Updated: Nov 19, 2020

At Stean’s Beans, we work closely with local farmers at the coffee farm in Cyangugu, Rwanda. The families we work with often have a lifelong passion for growing coffee, but despite their strong love for coffee and well-proven experience in the field, they often live a life with many challenges and uncertainties. Coffee prices continue to deflate and on top of this, coffee drinkers around the world are constantly in search for the finest qualities of coffee without knowing where their coffee comes from or how it has been sourced. At this stage, many have spoken about an actual coffee price crisis, with the world market price for coffee now being at its lowest in a very long time. 

If we continue working with the farmers in Rwanda, we feel that we need to take our responsibility to ensure they can continue to do what they do best, and that is growing coffee beans with a lot of heart and passion.

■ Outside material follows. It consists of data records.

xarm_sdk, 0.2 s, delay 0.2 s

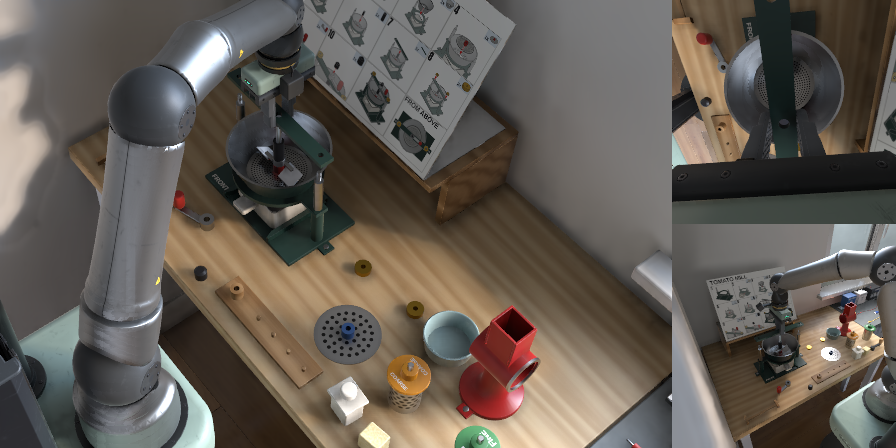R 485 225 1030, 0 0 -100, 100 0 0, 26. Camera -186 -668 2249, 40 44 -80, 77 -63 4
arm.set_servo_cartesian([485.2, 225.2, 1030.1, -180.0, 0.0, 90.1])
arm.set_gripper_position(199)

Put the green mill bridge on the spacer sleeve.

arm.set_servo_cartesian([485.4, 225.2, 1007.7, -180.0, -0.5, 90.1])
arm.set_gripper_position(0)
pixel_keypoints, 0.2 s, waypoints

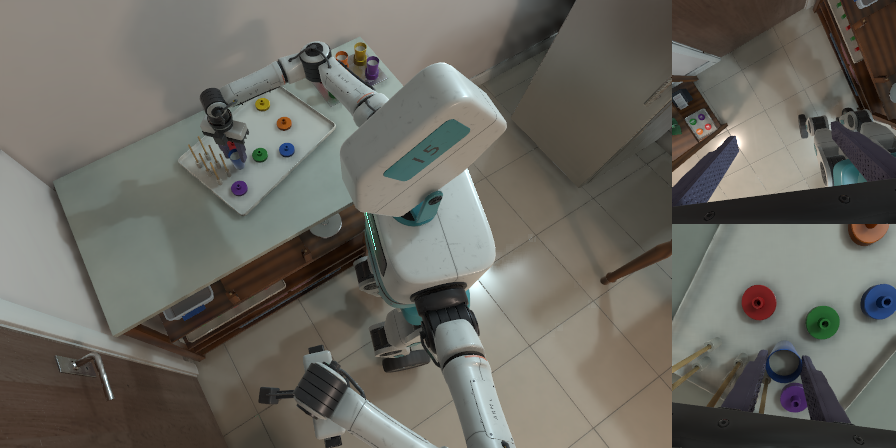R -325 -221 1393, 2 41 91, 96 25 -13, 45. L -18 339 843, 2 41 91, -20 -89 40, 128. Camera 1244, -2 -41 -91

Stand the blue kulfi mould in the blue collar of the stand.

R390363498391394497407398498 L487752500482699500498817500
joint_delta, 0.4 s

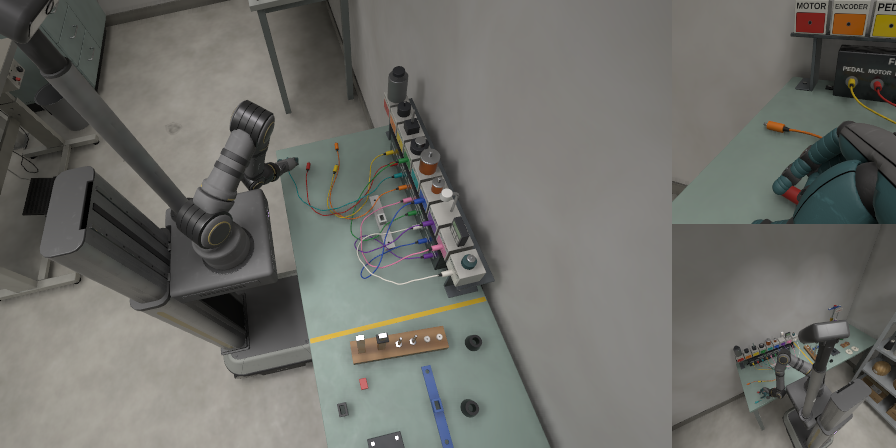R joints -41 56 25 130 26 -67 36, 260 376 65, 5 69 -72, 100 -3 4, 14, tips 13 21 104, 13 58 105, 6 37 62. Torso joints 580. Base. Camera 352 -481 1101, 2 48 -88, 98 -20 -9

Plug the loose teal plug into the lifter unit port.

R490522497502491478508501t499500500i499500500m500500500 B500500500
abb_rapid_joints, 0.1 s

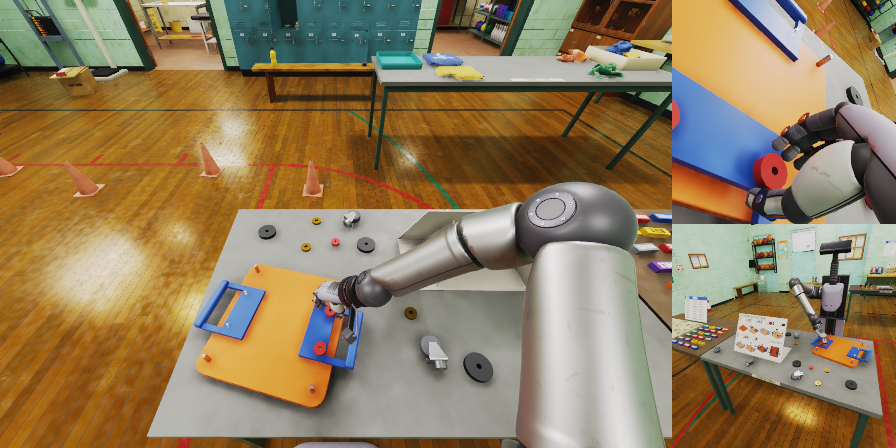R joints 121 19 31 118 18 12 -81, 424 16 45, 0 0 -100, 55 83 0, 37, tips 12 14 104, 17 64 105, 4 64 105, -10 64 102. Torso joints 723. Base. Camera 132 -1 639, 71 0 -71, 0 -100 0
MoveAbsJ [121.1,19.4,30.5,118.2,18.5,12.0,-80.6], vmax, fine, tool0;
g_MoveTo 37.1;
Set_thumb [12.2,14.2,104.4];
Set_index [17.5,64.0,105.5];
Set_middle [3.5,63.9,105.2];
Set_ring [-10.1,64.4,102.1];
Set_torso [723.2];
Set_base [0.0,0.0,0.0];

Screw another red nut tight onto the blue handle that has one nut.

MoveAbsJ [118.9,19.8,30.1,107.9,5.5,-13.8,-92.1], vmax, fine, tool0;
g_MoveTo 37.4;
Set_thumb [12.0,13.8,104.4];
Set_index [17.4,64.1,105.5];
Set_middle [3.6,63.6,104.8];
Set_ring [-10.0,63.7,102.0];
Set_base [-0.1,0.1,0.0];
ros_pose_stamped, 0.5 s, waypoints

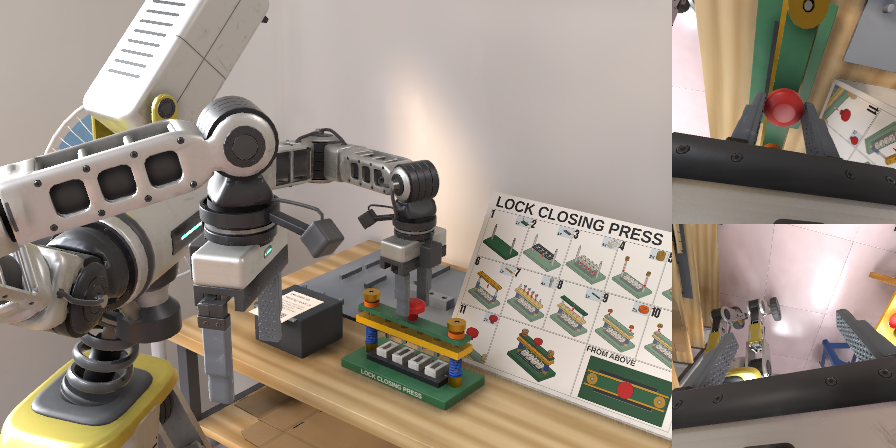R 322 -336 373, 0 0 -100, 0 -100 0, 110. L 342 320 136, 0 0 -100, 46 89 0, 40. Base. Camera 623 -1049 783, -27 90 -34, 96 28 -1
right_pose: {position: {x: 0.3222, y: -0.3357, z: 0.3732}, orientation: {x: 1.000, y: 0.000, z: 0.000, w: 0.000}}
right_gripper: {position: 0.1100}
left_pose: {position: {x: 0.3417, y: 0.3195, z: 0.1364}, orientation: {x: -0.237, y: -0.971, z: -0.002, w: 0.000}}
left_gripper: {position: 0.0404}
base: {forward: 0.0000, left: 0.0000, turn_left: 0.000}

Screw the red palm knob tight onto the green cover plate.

Therefore, one of our main objectives is to make the coffee supply chain as transparent as possible. Coffee roasters often have little control over their supply chain as it is a complex process involving many links in the chain that are essential to the production of quality coffee. This consequential lack of transparency causes coffee roasters and buyers to lose track of the exact amount that coffee farmers are paid. At Stean’s Beans we want to take this control back. 

Over the last two years we have been working on a scalable model to pay our coffee farmers and producers directly. In December 2019 we commenced a pilot project where we opened and sponsored 200 bank accounts for our coffee farmers in Rwanda. By opening and sponsoring these bank accounts, we are able to ensure a fair price for our producers coming from our customers anywhere in the world. Furthermore, the bank accounts enable us to make direct payments to our producers and supervise when bonus payments have to be made for superior quality coffee beans.  

With our locally registered Stean’s Beans Rwanda entity, we will be able to deposit our coffee farmers’ payments directly into their accounts. By doing this, we do not only make sure coffee farmers receive their fair share, we can also offer the coffee farmers quality incentives and bonuses for only delivering the most qualified and ripe red coffee cherries. By incentivizing our producers to produce higher quality coffee we will in turn be able to ask a higher price in the markets where we operate. Coffee farmers will benefit from this greatly as they can expect an increase in their income. We believe this model is only a first step and that in the future, it can be used to expand upon as a scalable model for the support of thousands more smallholder coffee farmers.

In addition to this, the 200 bank accounts we have now opened will give our smallholder producers the opportunity to take loans from the bank for school fees and medical insurance for their families. By taking this big step forward, we hope to uplift our impact on the lives of the coffee farmers we work with so that they will be able to keep doing what they love for many more generations to come.